Five of his victims were caught – three behind by Tom Morton – Croom finishing with 6-45 to take his league tally to 28 for the summer. It was his second six-wicket haul.

The win kept South Wilts four points ahead of the Hampshire Academy at the top of the table ahead of Saturday’s potentially significant Vice President’s Day match with arch rivals Havant at Bemerton.

South Wilts have been drawn away to Basingstoke & North Hants in the first round of the Southern Premier League T20 Plate competition.

Meanwhile, South Wilts seconds are eyeing a win over their Basingstoke & North Hants counterparts at May’s Bounty on Saturday to ensure they remain in a safe mid-table slot in Southern Premier Division Three.

After seven rounds of matches they lie sixth, 23 points ahead of Basingstoke, who are in the second from bottom relegation position.

A four-wicket defeat by Havant did not help South Wilts’ cause, the visitors easing past their hosts 225-6 with an over to spare.

Joe Cranch (56) hit a half-century for South Wilts and was supported by Rob Pitman (30) and Tom Bolam (26), but it needed a breezy knock from Nick Partridge to give them a potentially defendable total.

Partridge smashed three sixes in a quickfire 35 off only 14 balls to give South Wilts a valuable additional batting bonus point.

But Havant returned fire on Partridge, whose five overs went for a costly 38 runs, with Andrew Galliers (67) and Alex Wilkinson (20) teeing off.
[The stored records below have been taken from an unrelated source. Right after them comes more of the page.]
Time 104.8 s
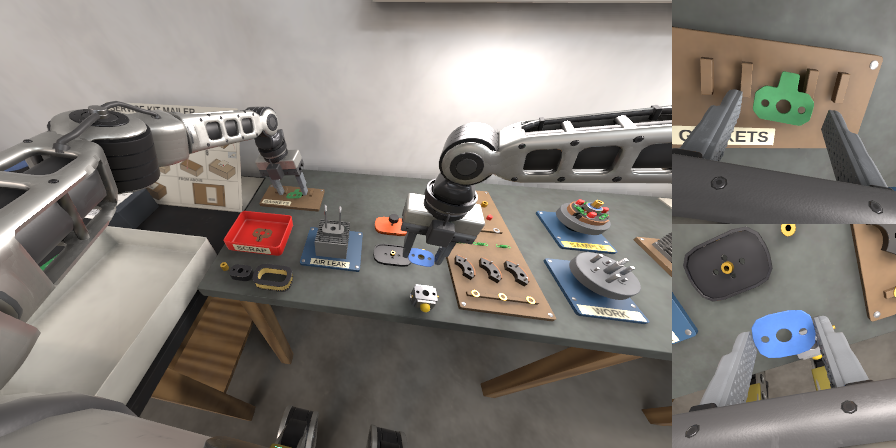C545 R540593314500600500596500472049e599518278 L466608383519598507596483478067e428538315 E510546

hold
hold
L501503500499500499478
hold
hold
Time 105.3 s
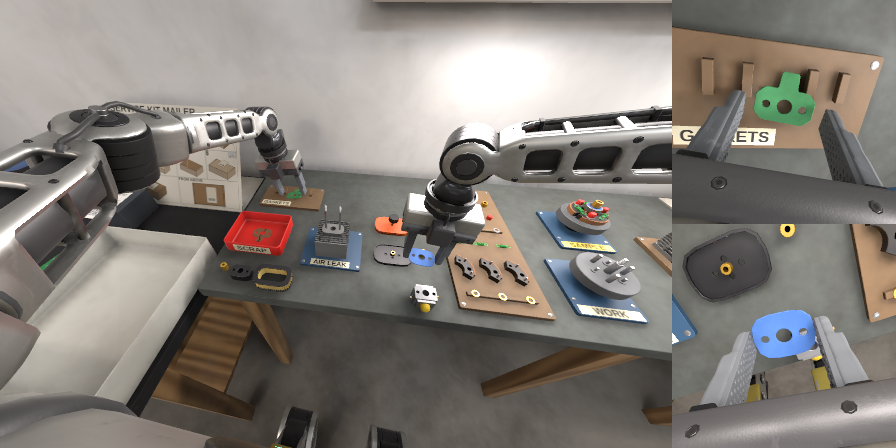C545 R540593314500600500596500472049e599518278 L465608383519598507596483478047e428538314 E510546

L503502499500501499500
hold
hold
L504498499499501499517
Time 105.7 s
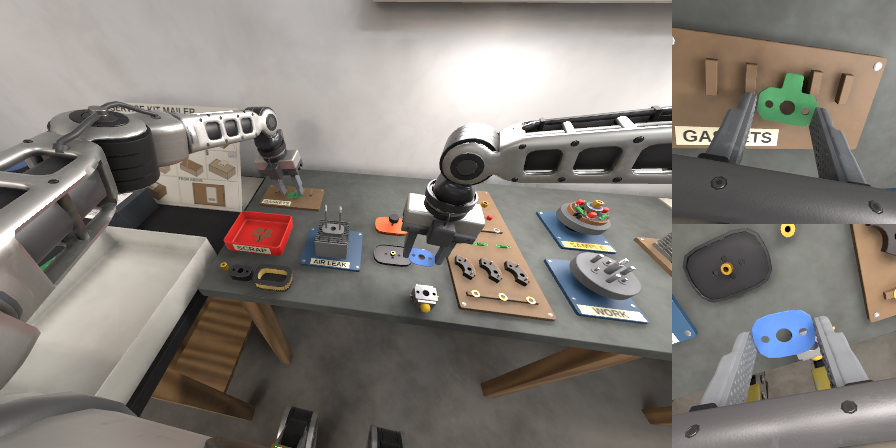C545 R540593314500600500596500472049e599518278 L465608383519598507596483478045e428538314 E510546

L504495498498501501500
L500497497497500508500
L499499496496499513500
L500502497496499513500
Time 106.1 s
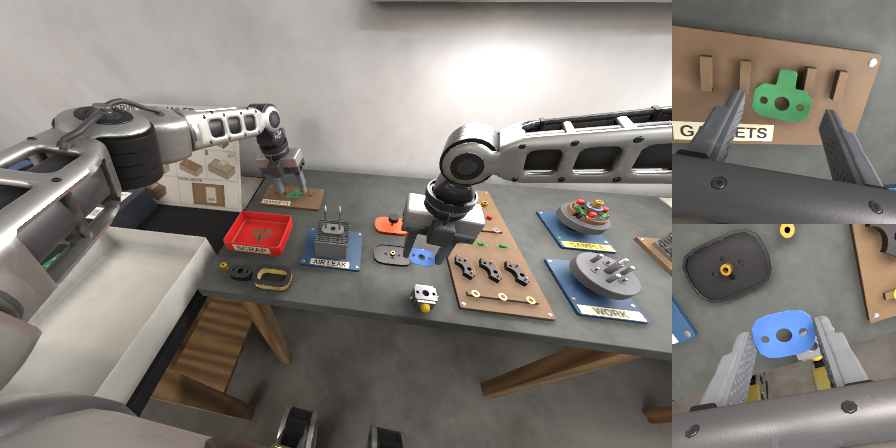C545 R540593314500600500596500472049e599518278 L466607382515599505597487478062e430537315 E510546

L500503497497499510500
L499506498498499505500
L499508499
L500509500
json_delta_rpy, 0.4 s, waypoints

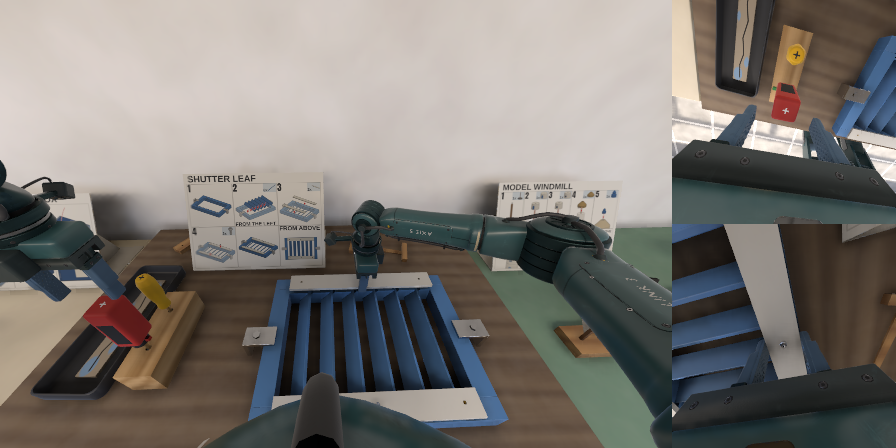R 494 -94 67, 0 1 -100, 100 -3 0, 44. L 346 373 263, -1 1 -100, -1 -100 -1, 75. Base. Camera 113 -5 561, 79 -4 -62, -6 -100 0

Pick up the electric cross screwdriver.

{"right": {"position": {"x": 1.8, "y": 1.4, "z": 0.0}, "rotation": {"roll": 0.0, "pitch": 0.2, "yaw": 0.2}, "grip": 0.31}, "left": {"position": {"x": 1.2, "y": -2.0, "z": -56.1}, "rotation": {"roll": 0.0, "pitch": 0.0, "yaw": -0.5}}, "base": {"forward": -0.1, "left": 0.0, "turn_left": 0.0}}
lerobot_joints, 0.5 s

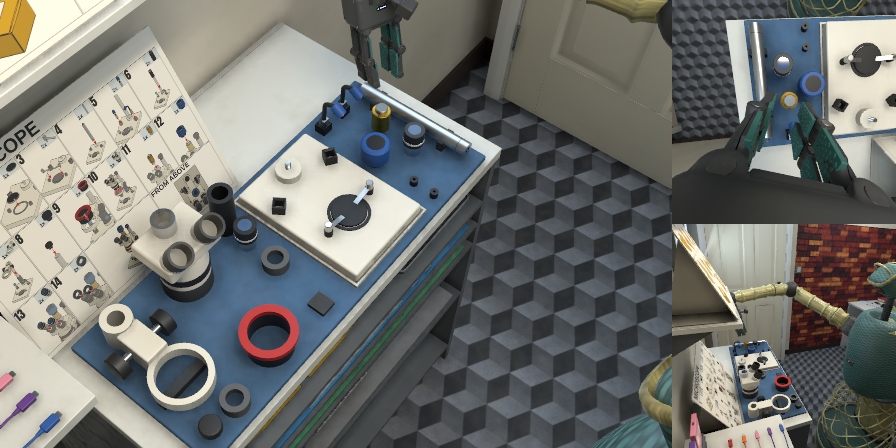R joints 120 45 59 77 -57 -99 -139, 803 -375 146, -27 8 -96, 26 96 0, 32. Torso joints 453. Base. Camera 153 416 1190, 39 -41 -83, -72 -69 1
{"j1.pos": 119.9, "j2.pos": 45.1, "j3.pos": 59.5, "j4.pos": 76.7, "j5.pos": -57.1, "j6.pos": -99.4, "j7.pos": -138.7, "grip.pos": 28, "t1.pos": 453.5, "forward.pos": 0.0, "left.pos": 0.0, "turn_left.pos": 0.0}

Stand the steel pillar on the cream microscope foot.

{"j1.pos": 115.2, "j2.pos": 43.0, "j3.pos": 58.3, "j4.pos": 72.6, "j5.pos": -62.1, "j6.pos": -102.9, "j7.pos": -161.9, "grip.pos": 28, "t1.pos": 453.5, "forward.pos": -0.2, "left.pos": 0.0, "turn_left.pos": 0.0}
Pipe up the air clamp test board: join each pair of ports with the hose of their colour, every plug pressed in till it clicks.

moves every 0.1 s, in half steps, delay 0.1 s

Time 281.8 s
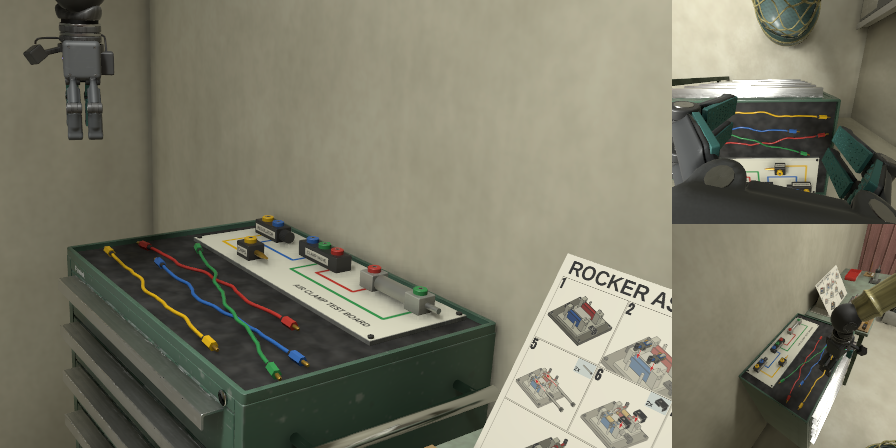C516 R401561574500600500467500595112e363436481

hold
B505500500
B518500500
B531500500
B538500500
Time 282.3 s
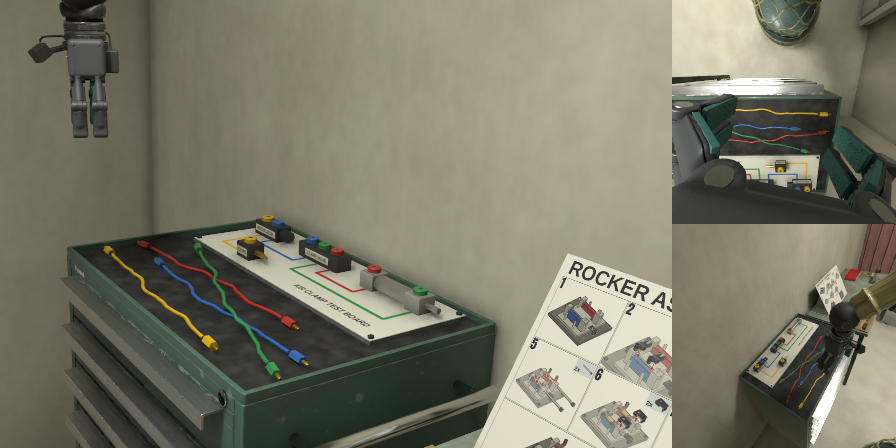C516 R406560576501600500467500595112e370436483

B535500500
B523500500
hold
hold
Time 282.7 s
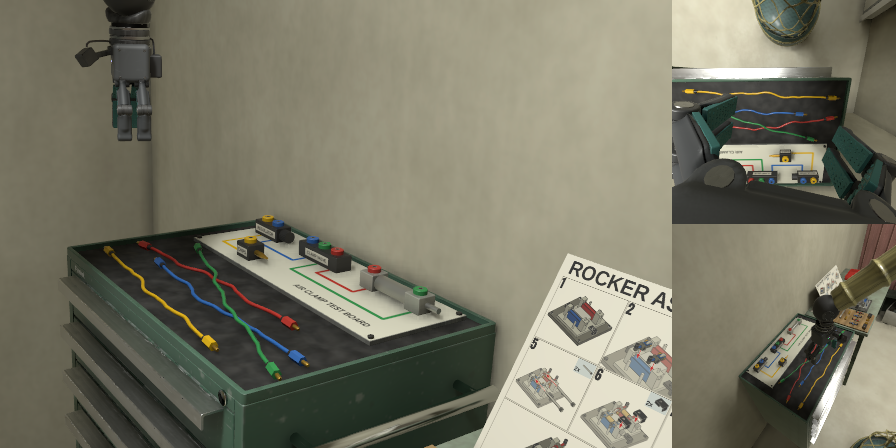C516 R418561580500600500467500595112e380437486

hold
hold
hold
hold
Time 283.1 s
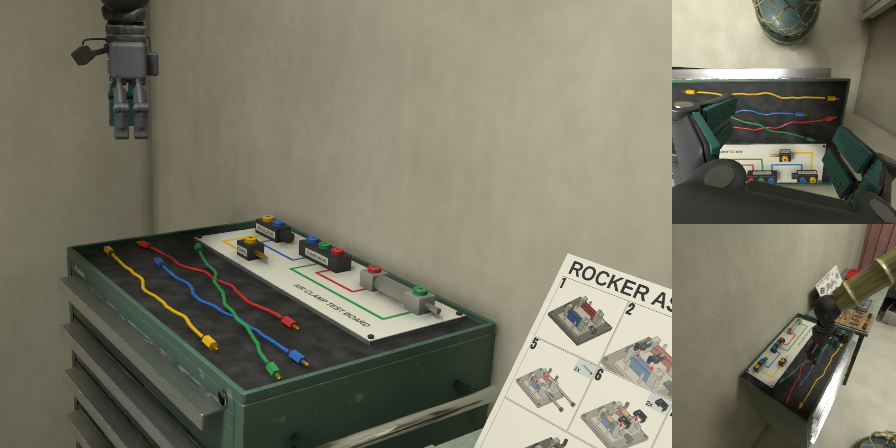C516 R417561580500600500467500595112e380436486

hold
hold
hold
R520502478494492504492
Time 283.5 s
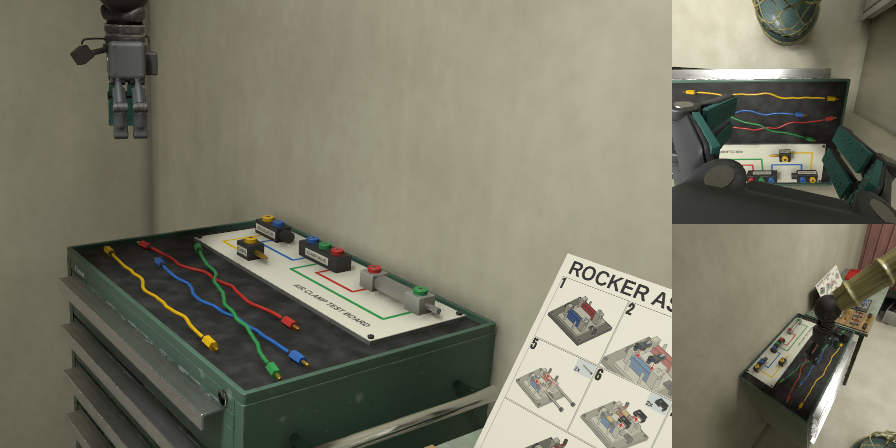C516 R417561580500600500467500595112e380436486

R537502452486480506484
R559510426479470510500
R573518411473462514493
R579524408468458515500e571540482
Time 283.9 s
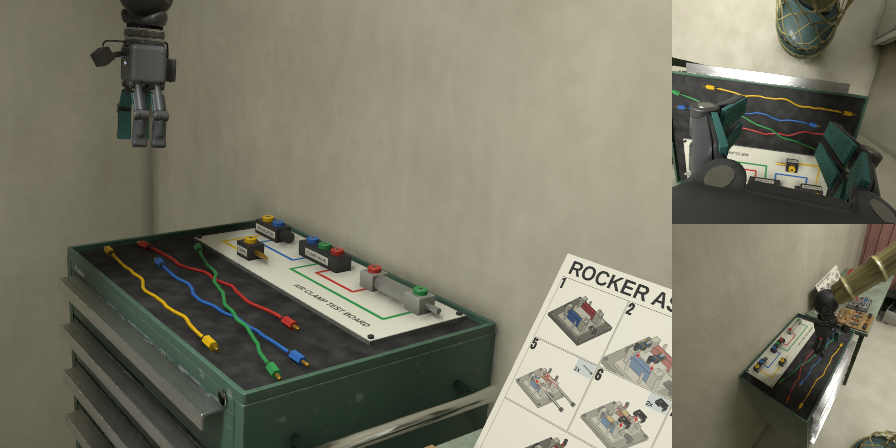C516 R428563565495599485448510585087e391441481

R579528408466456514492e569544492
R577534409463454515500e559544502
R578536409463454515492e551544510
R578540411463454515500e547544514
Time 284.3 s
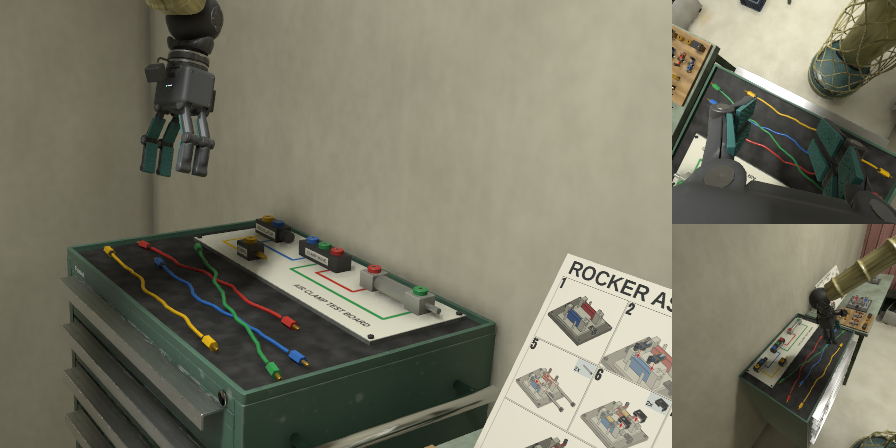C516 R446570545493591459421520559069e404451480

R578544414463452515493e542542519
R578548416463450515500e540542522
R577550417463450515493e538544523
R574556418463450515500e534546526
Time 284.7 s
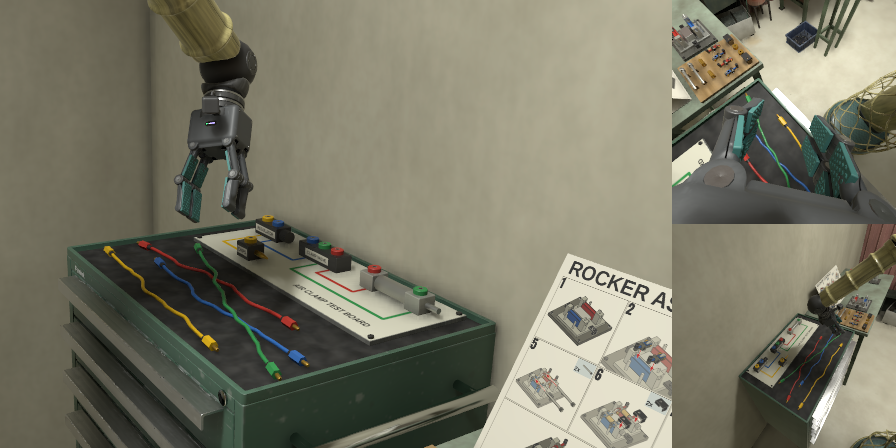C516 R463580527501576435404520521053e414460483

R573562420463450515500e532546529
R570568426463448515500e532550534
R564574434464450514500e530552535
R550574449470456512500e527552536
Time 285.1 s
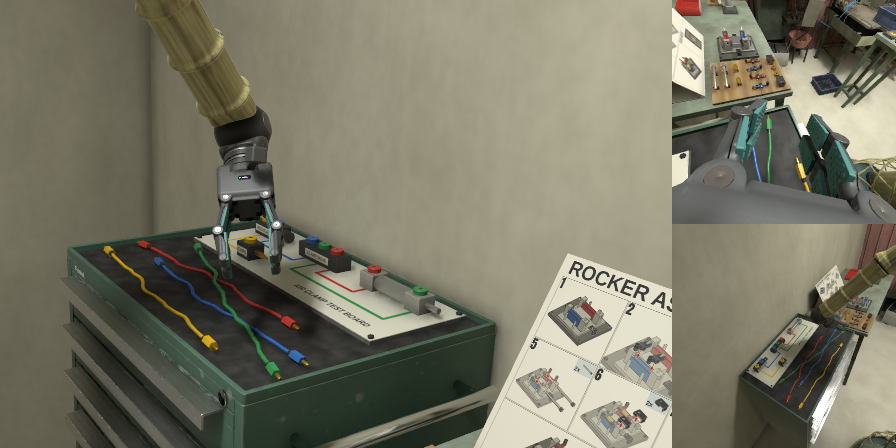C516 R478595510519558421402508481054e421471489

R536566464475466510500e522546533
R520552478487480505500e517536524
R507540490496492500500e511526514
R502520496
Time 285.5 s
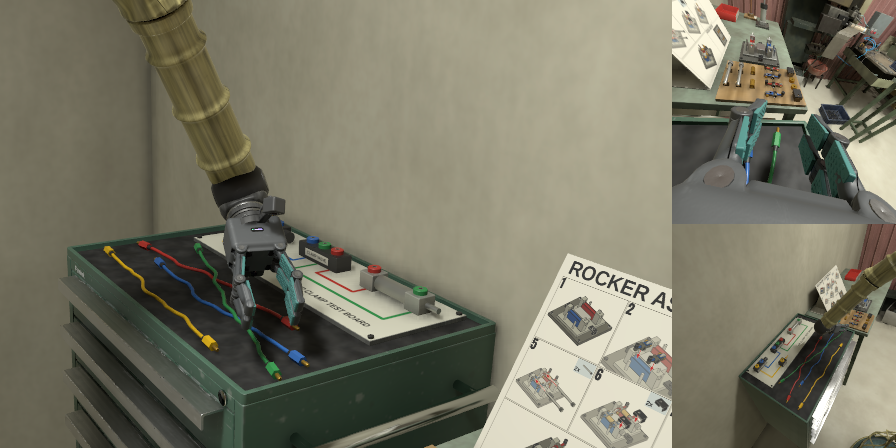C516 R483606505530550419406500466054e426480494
James Brewer took 4-30 to stem the tide, but fifth-wicket pair Oli Jones (43) and Harrison Barnard (35) produced a key fifty-plus stand to guide Havant into a winning position.

Elsewhere, Harry Shardlow and William Welch hit centuries before South Wilts’ pulled off a one-run victory over Purton in a remarkable Wiltshire Under-15 League match at Bemerton, which produced a staggering 677 runs with the outcome in doubt until the very last ball.

Sharlow, with two sixes and 20 fours in his unbeaten 150, shared two significant partnerships, initially 171 with Welch (104) and then 150 with Alex Vincent (49) as South Wilts posted 338-7 in 40 overs.

With Adam Davison scoring 136, Purton hit back hard and eventually needed two runs to win off the last ball, which George Nash arrowed through the stumps of Cavan Bramwell (37) to give South Wilts a one-run win. Purton closed on an agonising 338-7.